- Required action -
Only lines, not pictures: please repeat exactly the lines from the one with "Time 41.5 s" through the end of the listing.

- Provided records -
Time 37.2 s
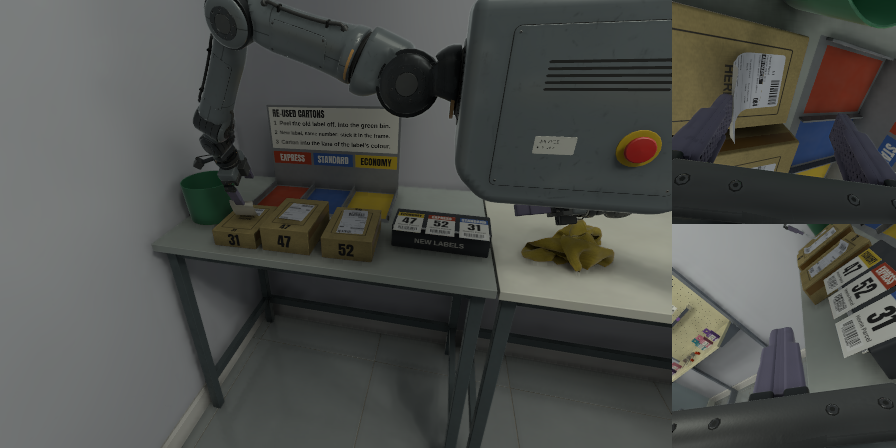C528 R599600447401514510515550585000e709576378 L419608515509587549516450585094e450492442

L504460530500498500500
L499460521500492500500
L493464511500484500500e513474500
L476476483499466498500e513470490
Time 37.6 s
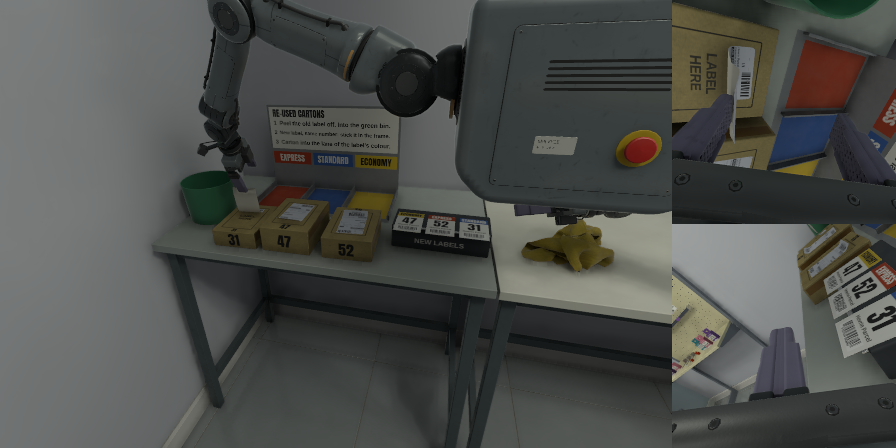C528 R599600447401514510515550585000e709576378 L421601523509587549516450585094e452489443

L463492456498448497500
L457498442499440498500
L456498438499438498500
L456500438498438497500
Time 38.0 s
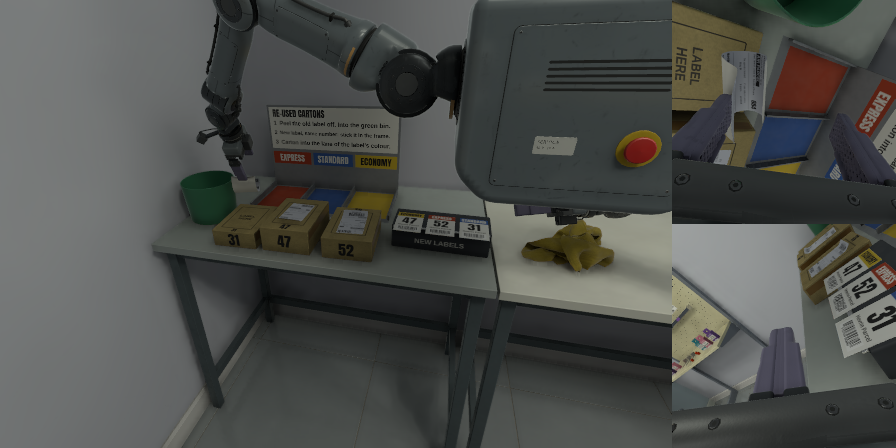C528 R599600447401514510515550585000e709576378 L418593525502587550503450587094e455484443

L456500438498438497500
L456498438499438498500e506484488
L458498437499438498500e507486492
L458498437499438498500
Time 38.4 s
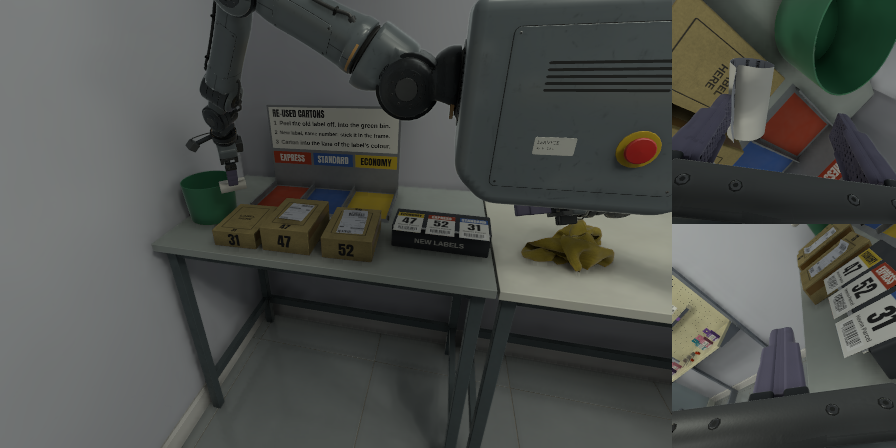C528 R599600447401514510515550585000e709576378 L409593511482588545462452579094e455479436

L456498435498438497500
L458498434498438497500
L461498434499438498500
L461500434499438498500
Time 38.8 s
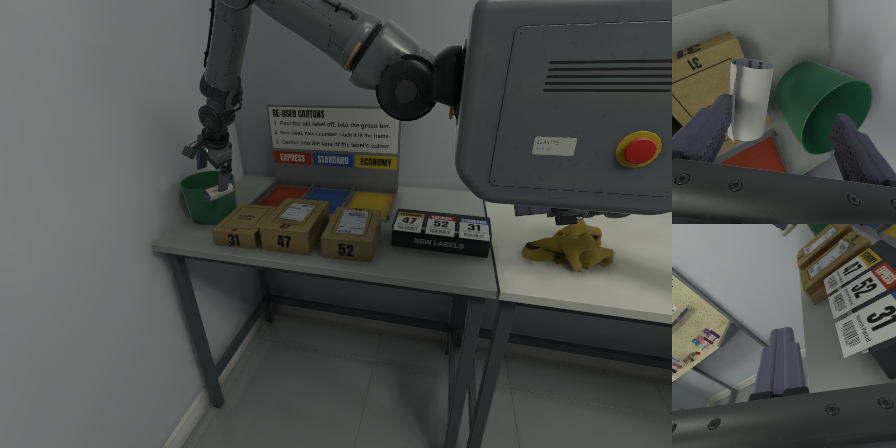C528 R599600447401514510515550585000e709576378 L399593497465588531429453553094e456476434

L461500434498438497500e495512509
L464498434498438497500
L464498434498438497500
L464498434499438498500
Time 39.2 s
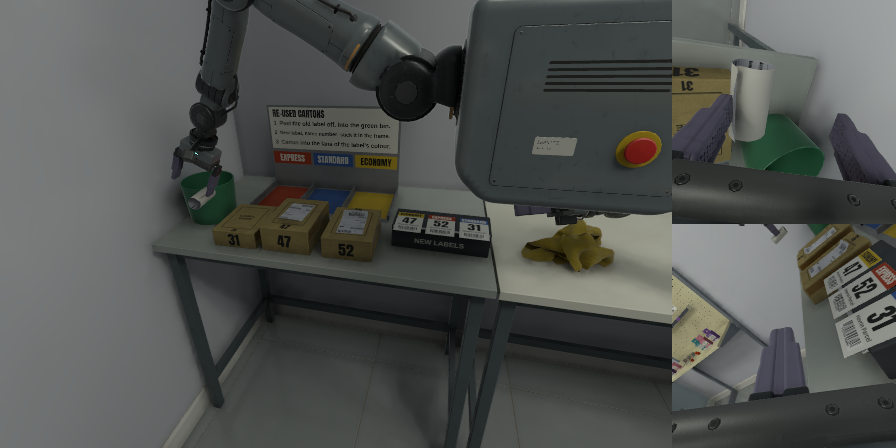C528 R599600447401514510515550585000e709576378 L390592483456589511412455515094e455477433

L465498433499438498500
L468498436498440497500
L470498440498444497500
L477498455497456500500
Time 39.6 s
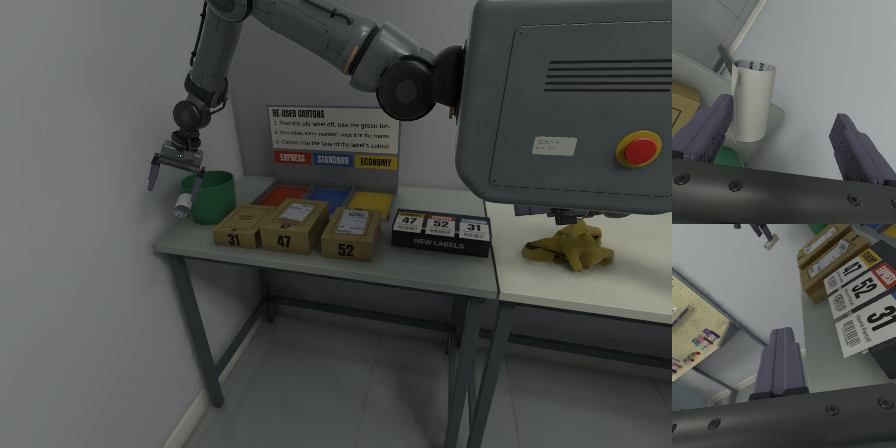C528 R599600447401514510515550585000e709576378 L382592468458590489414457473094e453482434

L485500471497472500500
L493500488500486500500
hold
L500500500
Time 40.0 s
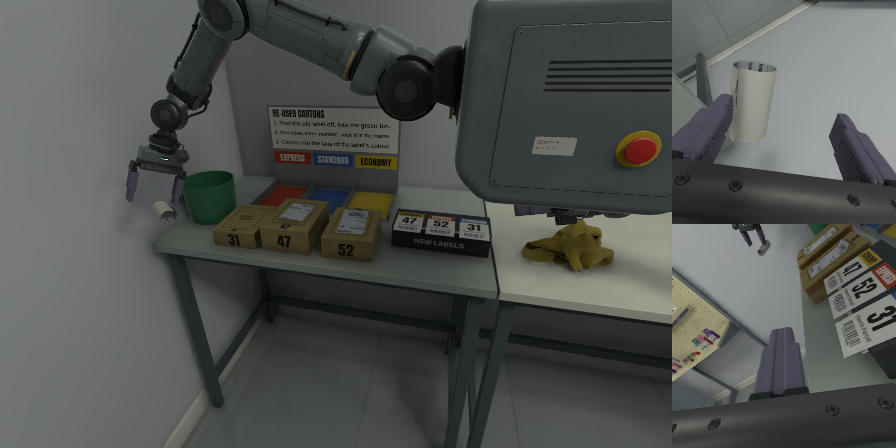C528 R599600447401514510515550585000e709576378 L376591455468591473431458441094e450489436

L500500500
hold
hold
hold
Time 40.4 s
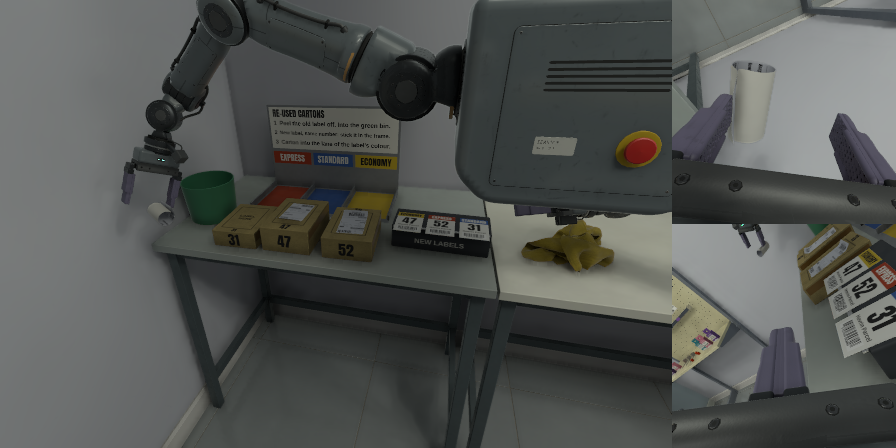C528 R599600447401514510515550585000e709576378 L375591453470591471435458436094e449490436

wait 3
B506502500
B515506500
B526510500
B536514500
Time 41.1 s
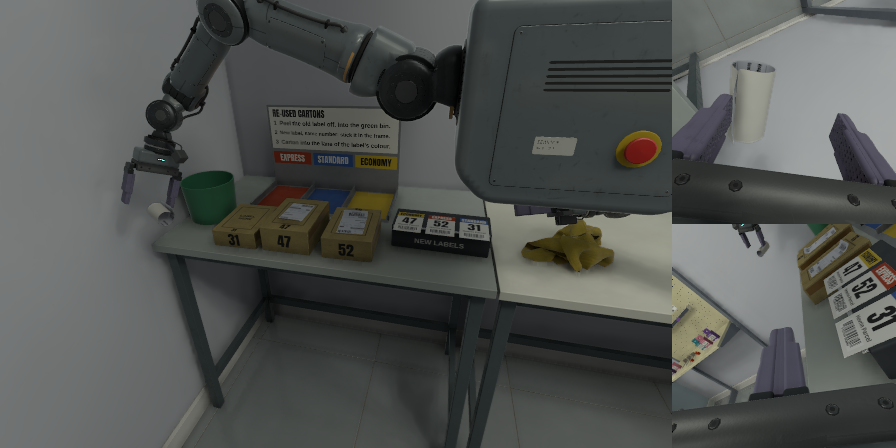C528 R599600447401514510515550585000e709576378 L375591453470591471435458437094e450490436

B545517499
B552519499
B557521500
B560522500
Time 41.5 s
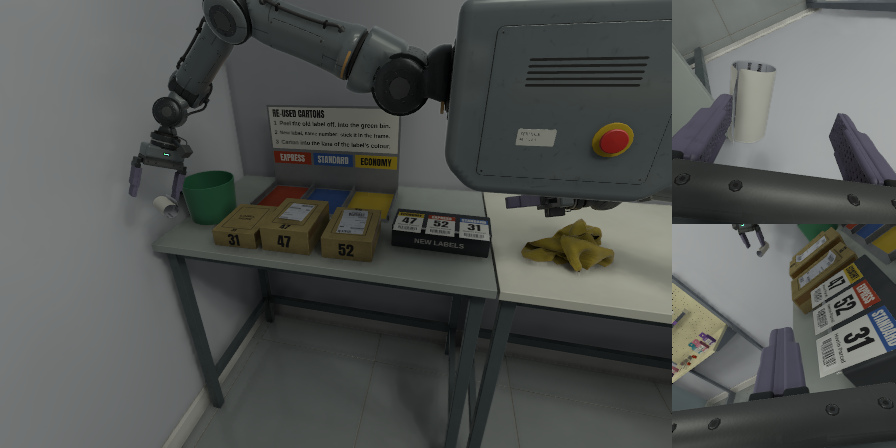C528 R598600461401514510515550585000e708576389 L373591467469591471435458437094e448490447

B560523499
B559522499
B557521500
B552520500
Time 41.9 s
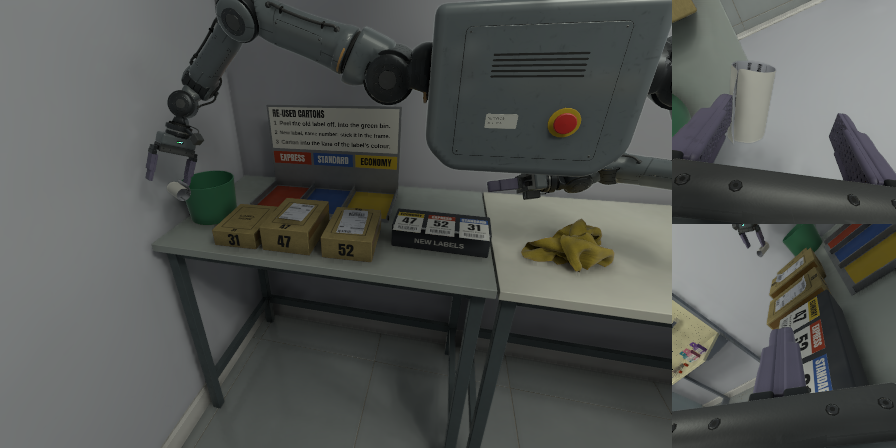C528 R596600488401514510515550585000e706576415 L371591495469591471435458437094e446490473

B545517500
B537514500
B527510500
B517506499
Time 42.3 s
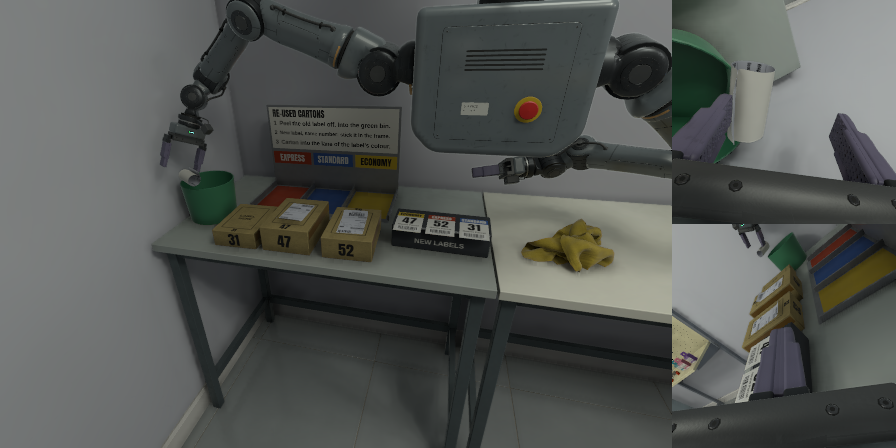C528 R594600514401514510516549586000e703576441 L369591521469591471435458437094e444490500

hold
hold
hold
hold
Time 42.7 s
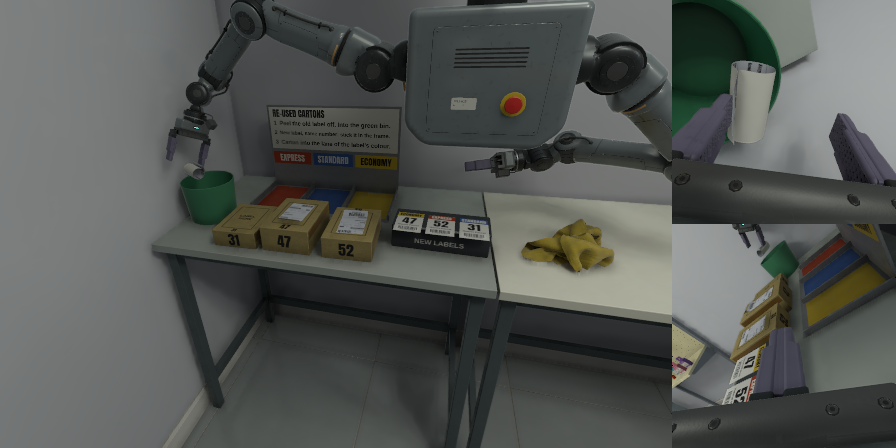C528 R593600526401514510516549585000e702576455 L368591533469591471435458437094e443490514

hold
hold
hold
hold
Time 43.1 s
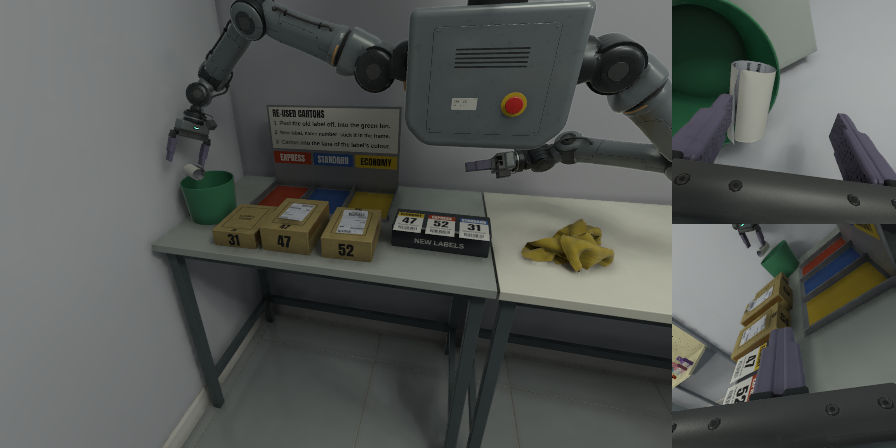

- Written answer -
Time 41.5 s
C528 R598600461401514510515550585000e708576389 L373591467469591471435458437094e448490447

B560523499
B559522499
B557521500
B552520500
Time 41.9 s
C528 R596600488401514510515550585000e706576415 L371591495469591471435458437094e446490473

B545517500
B537514500
B527510500
B517506499
Time 42.3 s
C528 R594600514401514510516549586000e703576441 L369591521469591471435458437094e444490500

hold
hold
hold
hold
Time 42.7 s
C528 R593600526401514510516549585000e702576455 L368591533469591471435458437094e443490514

hold
hold
hold
hold
Time 43.1 s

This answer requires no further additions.